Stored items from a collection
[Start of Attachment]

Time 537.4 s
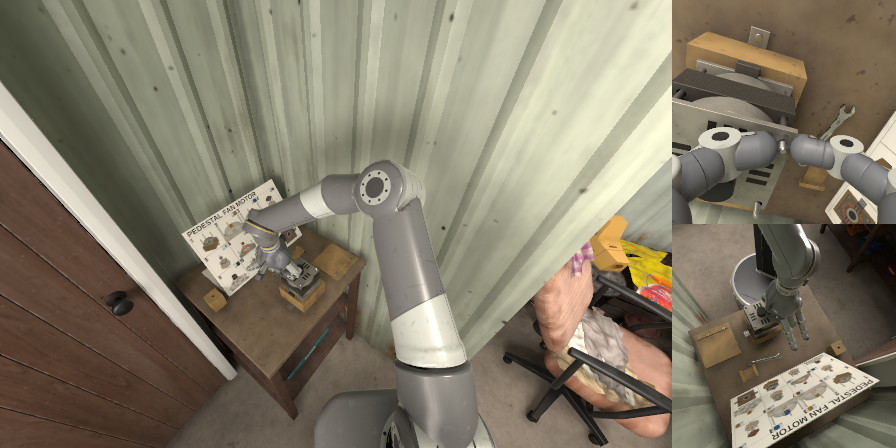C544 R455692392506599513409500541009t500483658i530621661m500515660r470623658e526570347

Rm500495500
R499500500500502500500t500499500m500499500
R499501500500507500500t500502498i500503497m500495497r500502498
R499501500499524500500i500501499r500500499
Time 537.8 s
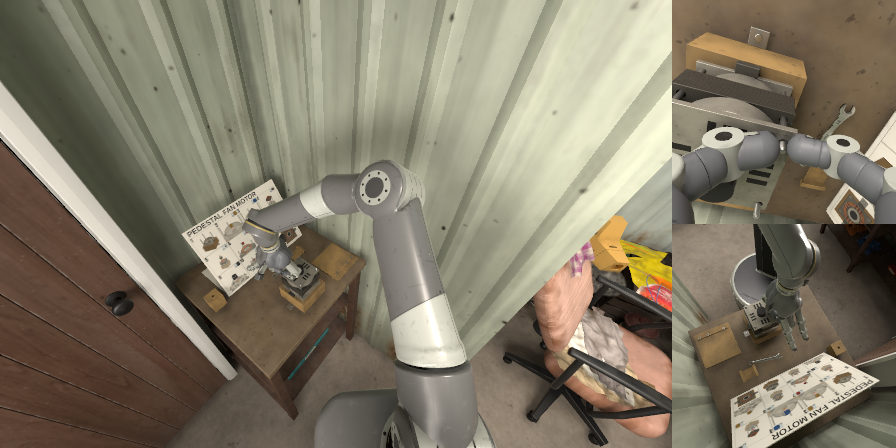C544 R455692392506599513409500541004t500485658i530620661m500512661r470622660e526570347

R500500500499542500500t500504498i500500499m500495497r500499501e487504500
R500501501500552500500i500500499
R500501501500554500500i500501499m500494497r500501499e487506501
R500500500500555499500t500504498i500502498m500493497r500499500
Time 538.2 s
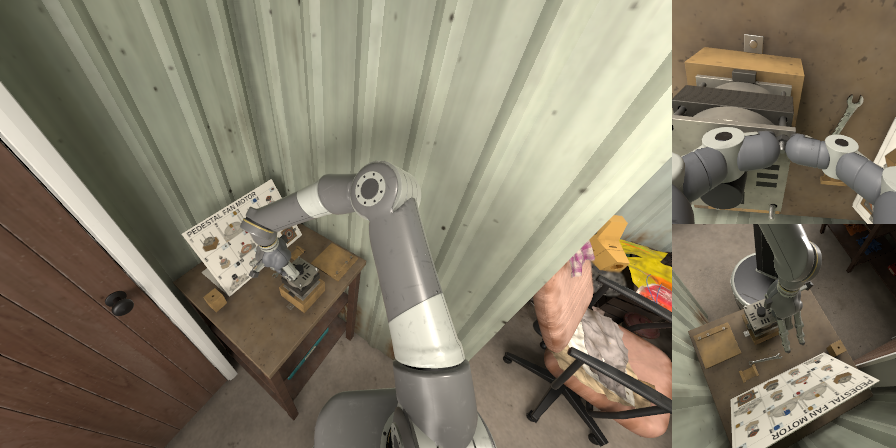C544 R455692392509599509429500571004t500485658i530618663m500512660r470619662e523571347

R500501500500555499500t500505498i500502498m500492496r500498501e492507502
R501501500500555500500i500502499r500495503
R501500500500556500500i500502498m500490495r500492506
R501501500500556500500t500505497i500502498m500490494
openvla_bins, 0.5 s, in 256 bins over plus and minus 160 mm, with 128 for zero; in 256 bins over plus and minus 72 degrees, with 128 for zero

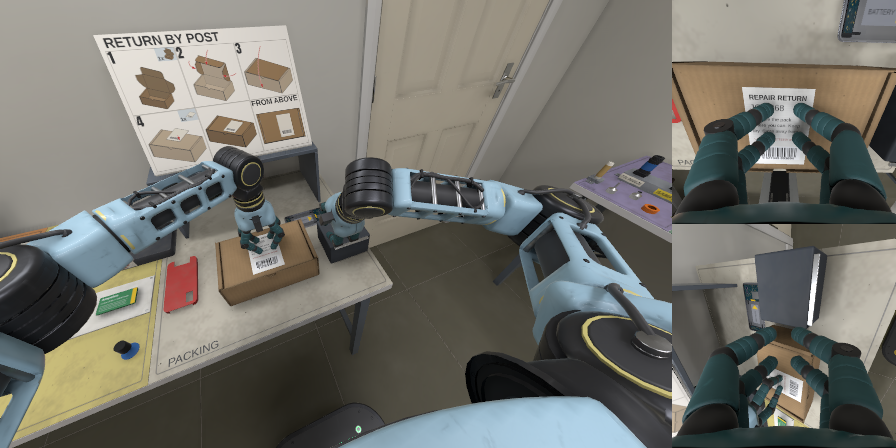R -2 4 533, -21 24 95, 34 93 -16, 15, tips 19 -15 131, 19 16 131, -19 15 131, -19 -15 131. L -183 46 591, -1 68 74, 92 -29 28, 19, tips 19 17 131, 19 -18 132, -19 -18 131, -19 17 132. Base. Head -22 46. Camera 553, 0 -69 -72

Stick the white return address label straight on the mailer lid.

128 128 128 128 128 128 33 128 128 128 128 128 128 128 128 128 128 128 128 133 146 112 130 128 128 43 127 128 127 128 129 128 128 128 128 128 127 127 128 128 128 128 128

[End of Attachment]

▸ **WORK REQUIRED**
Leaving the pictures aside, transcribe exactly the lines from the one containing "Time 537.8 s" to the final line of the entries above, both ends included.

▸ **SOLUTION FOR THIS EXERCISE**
Time 537.8 s
C544 R455692392506599513409500541004t500485658i530620661m500512661r470622660e526570347

R500500500499542500500t500504498i500500499m500495497r500499501e487504500
R500501501500552500500i500500499
R500501501500554500500i500501499m500494497r500501499e487506501
R500500500500555499500t500504498i500502498m500493497r500499500
Time 538.2 s
C544 R455692392509599509429500571004t500485658i530618663m500512660r470619662e523571347

R500501500500555499500t500505498i500502498m500492496r500498501e492507502
R501501500500555500500i500502499r500495503
R501500500500556500500i500502498m500490495r500492506
R501501500500556500500t500505497i500502498m500490494
openvla_bins, 0.5 s, in 256 bins over plus and minus 160 mm, with 128 for zero; in 256 bins over plus and minus 72 degrees, with 128 for zero

R -2 4 533, -21 24 95, 34 93 -16, 15, tips 19 -15 131, 19 16 131, -19 15 131, -19 -15 131. L -183 46 591, -1 68 74, 92 -29 28, 19, tips 19 17 131, 19 -18 132, -19 -18 131, -19 17 132. Base. Head -22 46. Camera 553, 0 -69 -72

Stick the white return address label straight on the mailer lid.

128 128 128 128 128 128 33 128 128 128 128 128 128 128 128 128 128 128 128 133 146 112 130 128 128 43 127 128 127 128 129 128 128 128 128 128 127 127 128 128 128 128 128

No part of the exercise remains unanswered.